NASA astronauts Suni Williams and Butch Wilmore spoke about their continued stay aboard the International Space Station during a press conference yesterday. The two are now fully integrated into the ISS crew, as the Boeing Starliner spacecraft that was supposed to bring them home last week was instead sent back to Earth unmanned.
At the beginning, the two were asked whether they felt “let down” by Boeing.
“Absolutely not,” said Wilmore:
“This operation is not easy. NASA is doing a great job – the people at NASA are doing a great job – and making things look easy. Sending probes beyond the edge of our solar system, into [and] Taking samples from asteroids; people in space. It's a very risky business and things don't always go the way you want them to.”
NASA decided not to fly the spacecraft back with the two on board after finding engine problems and helium leaks in the Starliner. But Wilmore said that with more time, “I think we could have gotten to the point where we could have returned with the Starliner. But we just ran out of time.” Instead, the two became part of the ISS crew.
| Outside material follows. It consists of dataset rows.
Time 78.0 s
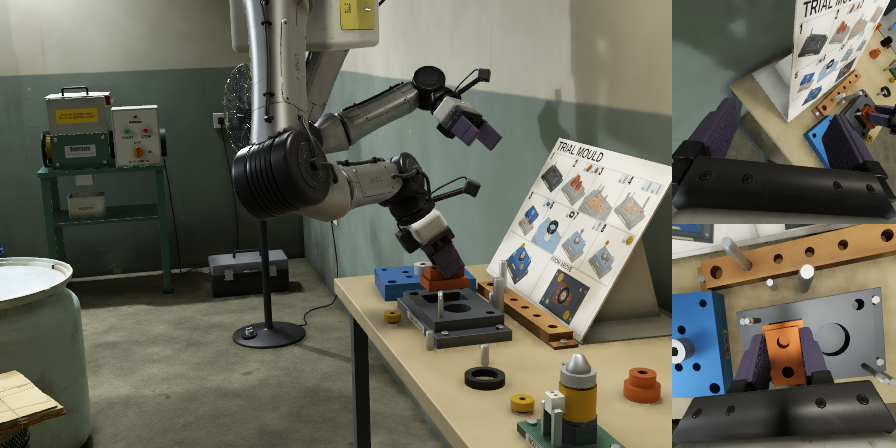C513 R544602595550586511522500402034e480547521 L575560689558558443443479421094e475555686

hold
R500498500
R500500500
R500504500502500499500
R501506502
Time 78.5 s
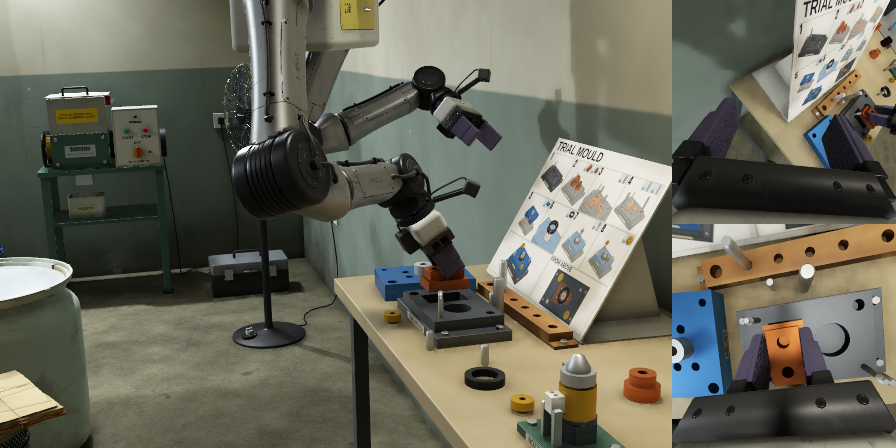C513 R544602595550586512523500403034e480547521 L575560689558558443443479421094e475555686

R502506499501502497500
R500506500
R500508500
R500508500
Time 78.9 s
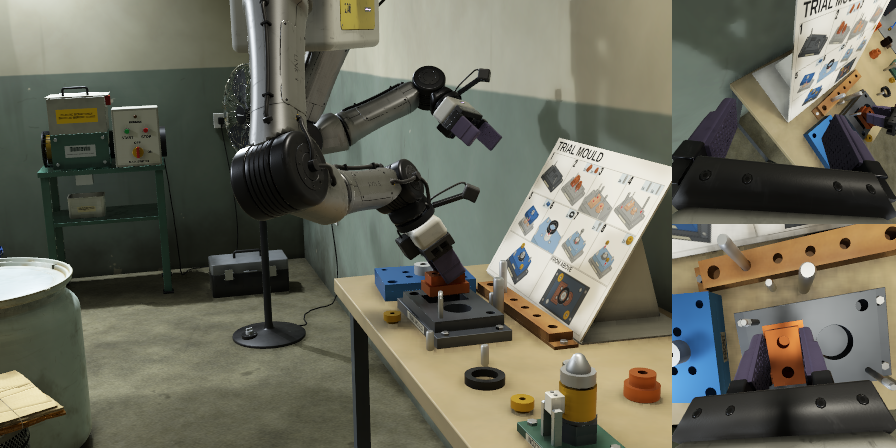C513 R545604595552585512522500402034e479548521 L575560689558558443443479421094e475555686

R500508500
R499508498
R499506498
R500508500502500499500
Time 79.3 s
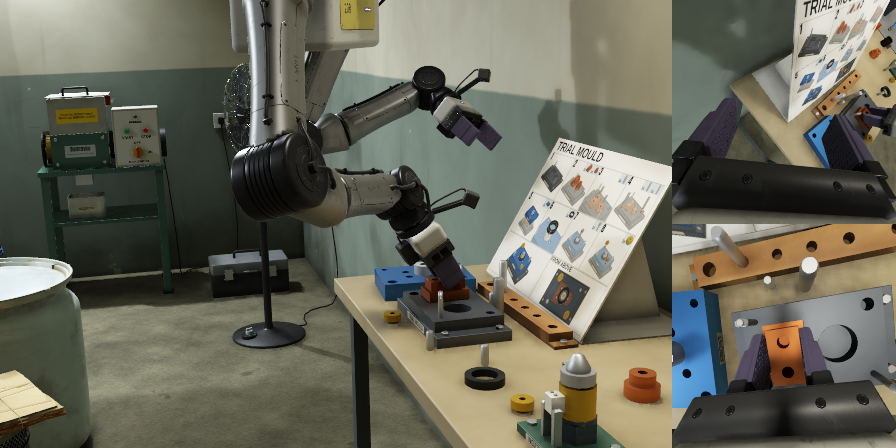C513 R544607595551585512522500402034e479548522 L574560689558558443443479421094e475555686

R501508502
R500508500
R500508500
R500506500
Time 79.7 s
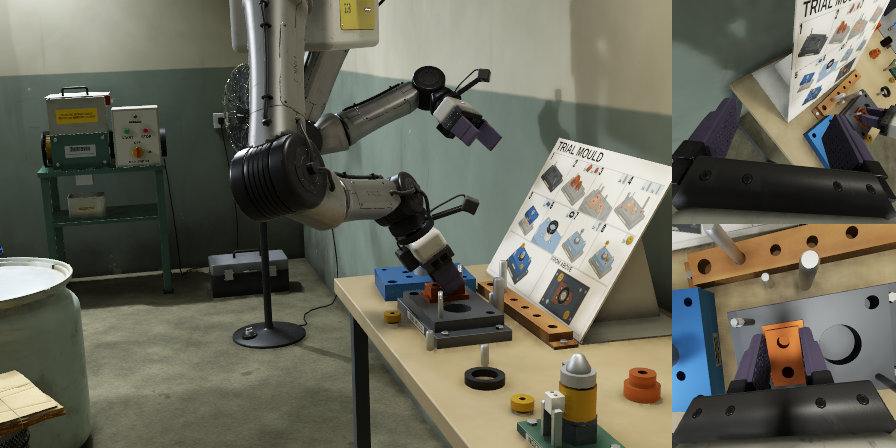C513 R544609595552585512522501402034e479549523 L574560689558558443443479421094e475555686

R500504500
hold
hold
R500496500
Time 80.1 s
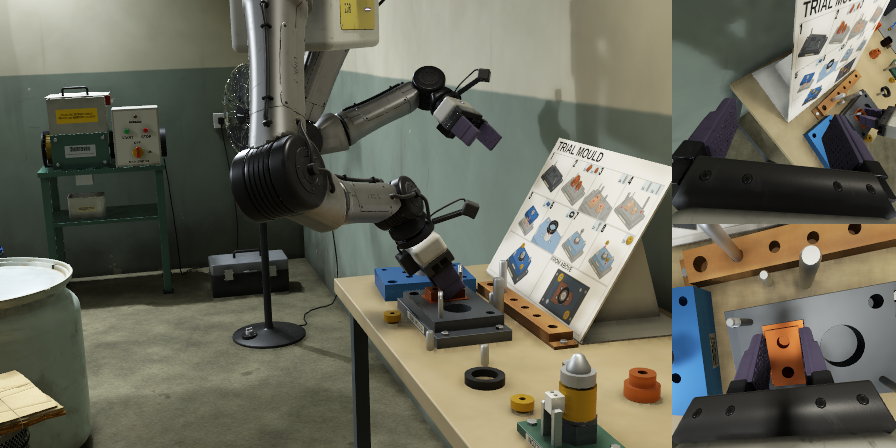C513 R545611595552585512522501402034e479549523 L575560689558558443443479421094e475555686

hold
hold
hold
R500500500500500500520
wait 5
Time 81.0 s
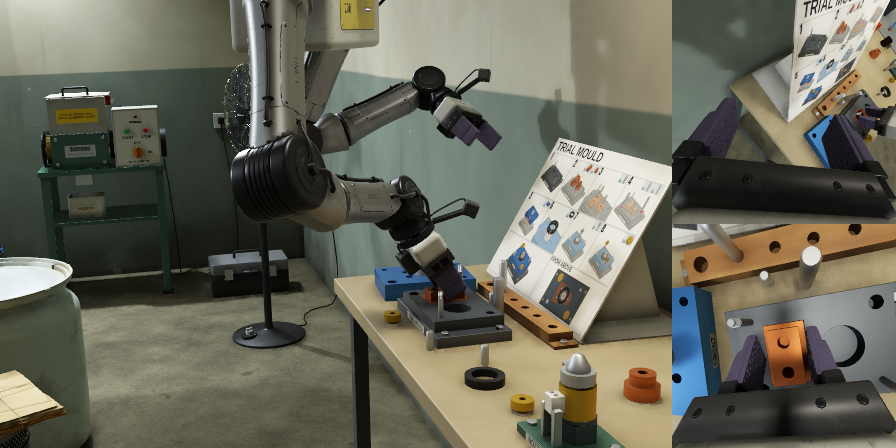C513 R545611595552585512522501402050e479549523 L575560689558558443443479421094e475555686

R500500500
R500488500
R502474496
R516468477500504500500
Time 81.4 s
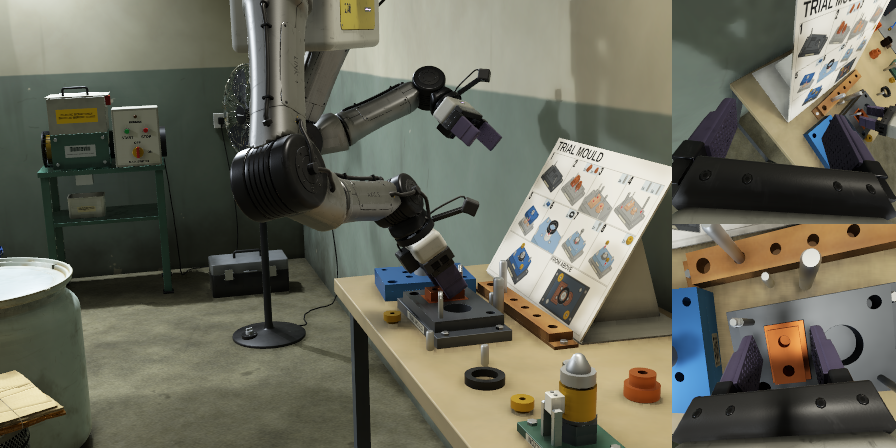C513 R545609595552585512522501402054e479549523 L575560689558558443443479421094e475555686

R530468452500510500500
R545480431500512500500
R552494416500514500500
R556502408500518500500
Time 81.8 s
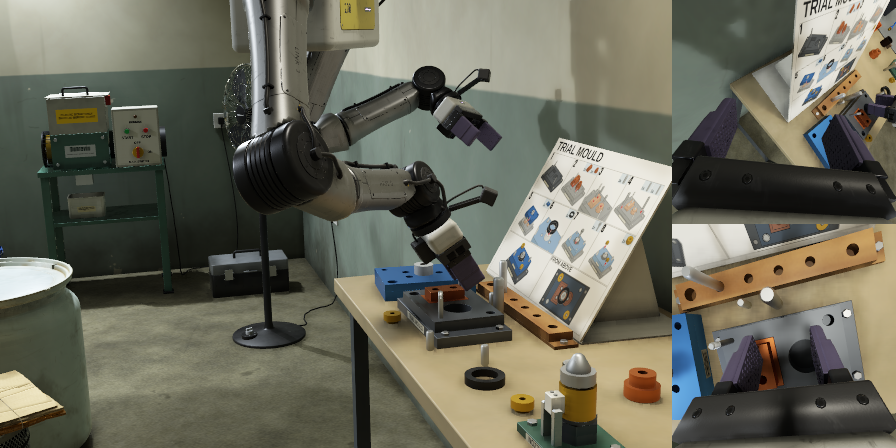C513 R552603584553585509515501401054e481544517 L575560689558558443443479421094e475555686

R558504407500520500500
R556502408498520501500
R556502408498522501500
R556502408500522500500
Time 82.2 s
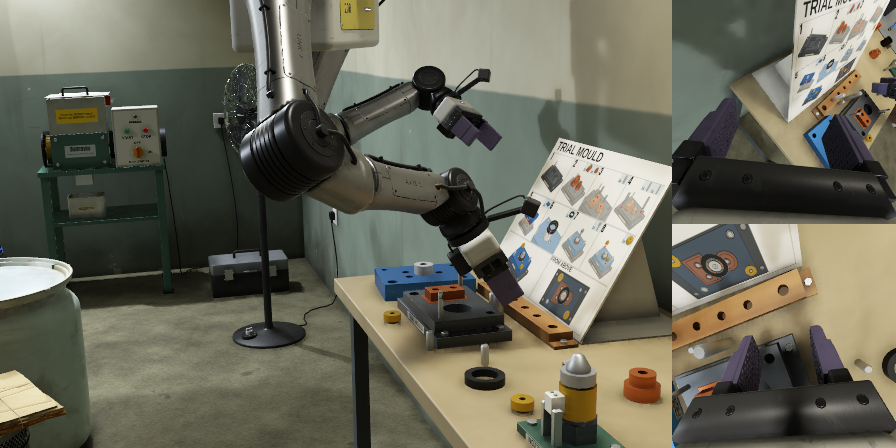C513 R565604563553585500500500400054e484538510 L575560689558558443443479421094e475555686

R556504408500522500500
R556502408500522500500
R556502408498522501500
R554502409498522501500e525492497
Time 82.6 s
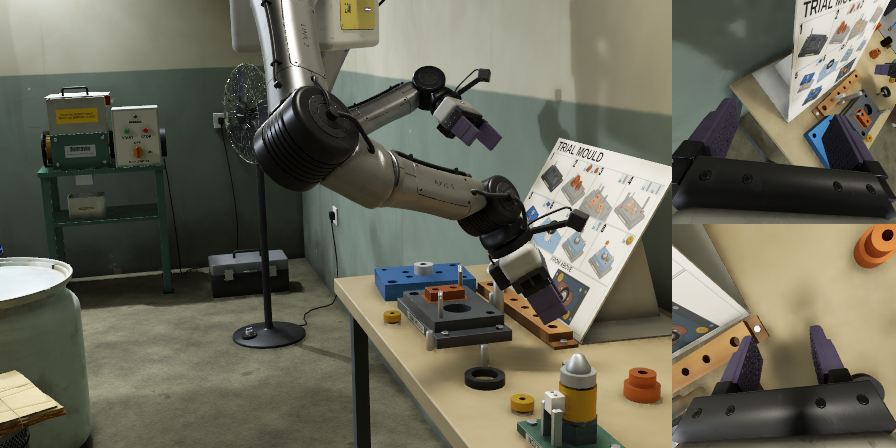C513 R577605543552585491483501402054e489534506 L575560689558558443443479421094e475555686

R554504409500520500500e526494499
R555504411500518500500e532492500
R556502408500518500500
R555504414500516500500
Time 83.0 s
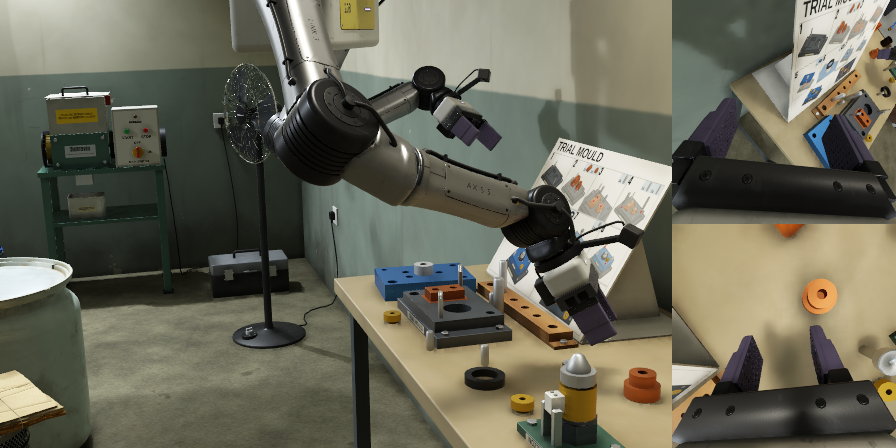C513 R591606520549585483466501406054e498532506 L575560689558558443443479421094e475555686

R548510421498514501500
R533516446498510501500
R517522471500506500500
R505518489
Williams, who Wilmore said will soon become ISS commander, said the transition to crewing the space station was “not that hard” because she and Wilmore had been preparing for the trip to the station for years before their flight earlier this year. She said their eventual return in a SpaceX Dragon capsule to conclude NASA's Crew-9 mission was a once-in-a-lifetime opportunity for the two test pilots, adding: “We're excited to fly in two different spacecraft; I mean, we're testers, that's our job.”
Neither astronaut expressed dismay at being on board the ISS any longer. “Space is my happy place,” Williams said, “… every day you do something that is 'work' – you can do it upside down, you can do it sideways, so it gives you a slightly different perspective.”